Оккупанты знают толк в трофеях, опыт большой у них. Консервы можно отправить nach Hause[3], в Германию, или здесь обменять у голодающих горожан на хорошие вещи. Трофейные марлевые бинты они забрали себе, а свои, из гофрированной бумаги, выдают врачам лазарета, и то по счету, один раз в неделю. В гнойных повязках уже завелись черви — личинки мух.

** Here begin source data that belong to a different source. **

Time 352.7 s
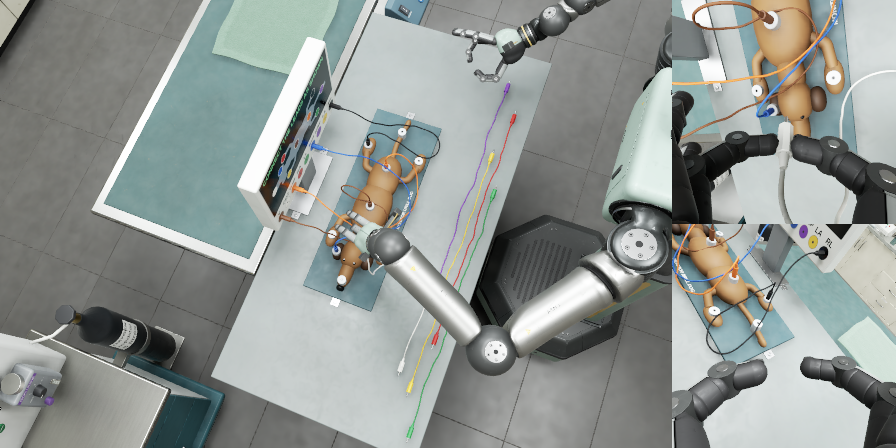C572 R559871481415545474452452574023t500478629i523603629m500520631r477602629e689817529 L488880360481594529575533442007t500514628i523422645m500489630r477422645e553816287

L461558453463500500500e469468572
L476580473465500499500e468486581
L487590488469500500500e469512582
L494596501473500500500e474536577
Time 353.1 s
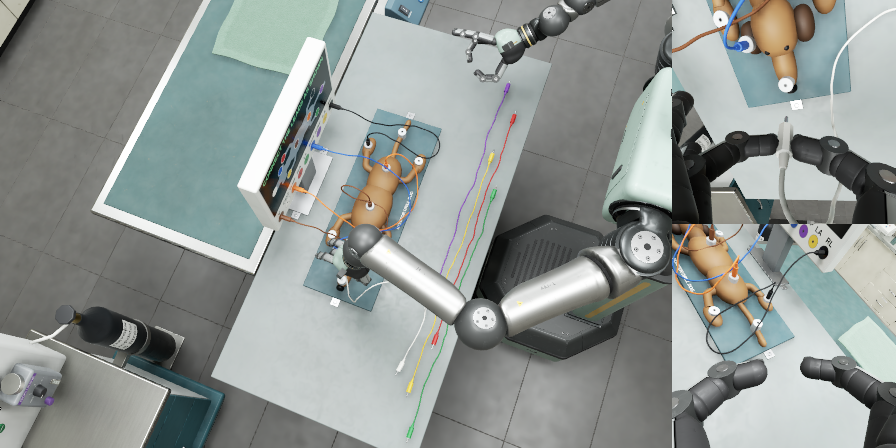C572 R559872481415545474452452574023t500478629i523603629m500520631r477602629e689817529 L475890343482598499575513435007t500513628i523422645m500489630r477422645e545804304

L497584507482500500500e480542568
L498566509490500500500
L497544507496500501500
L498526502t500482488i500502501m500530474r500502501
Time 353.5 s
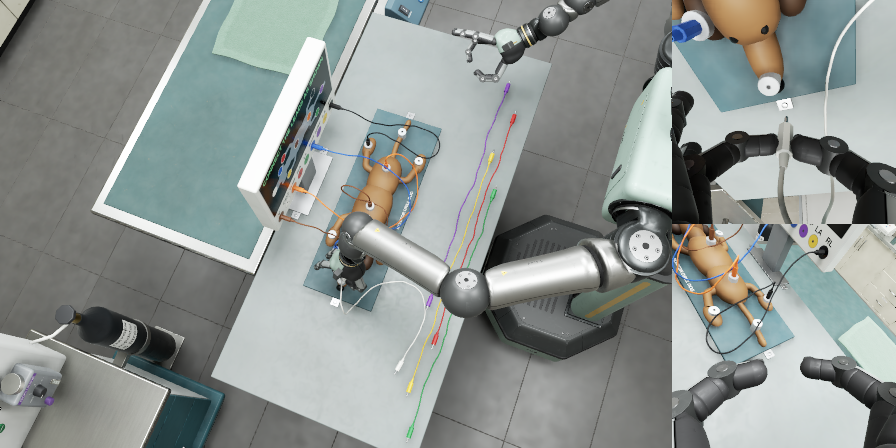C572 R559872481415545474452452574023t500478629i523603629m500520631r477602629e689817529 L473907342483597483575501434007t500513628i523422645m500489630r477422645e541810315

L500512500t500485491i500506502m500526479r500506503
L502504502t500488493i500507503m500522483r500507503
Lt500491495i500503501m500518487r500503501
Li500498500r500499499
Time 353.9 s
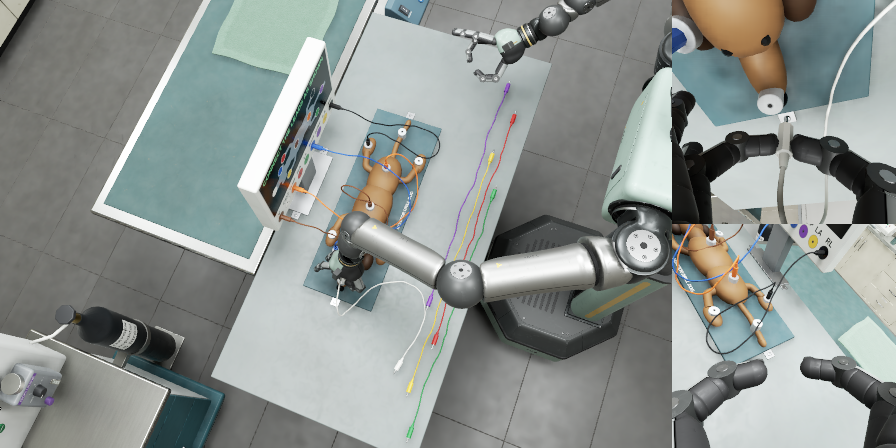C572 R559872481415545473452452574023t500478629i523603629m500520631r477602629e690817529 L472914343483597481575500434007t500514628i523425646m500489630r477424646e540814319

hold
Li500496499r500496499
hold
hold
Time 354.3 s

Расскажи кто-нибудь раньше о такой жизни, то подумал бы, что ничего другого не остается, как ждать своей участи, вперив в пространство взгляд, полный тоски и страха. Каждую минуту может войти немец, назвать твою фамилию и вызвать на допрос, на расправу. А не сумеешь пойти, так поволокут. Голод сушит нутро и уже не хватает слюны, так часто ее глотаешь. Но человек и в таких условиях — не загнанное на охоте животное. Вот все девять больных улыбаются, глядя на цивильного доктора Старопольского. Тот заканчивает обход. Все в нем приятно: и седая бородка клинышком, и розовая лысина. Широкоплечий, низкорослый. Сейчас он остановился около больного, крайнего у двери. Узнав, что тот из Днепропетровска, радостно восклицает:
— Знаю! Знаю. «И там я был, и мед я пил!» Пиво там замечательное. Только давно это было, в тринадцатом году. Екатеринославом тогда город назывался.
На вопрос, что слышно о фронте, он не отвечает, а только разводит руками. И помолчав немного, обращается ко всем:
— А скажите, кто написал:
Умом Россию не понять, Аршином общим не измерить, У ней особенная стать, В Россию можно только верить.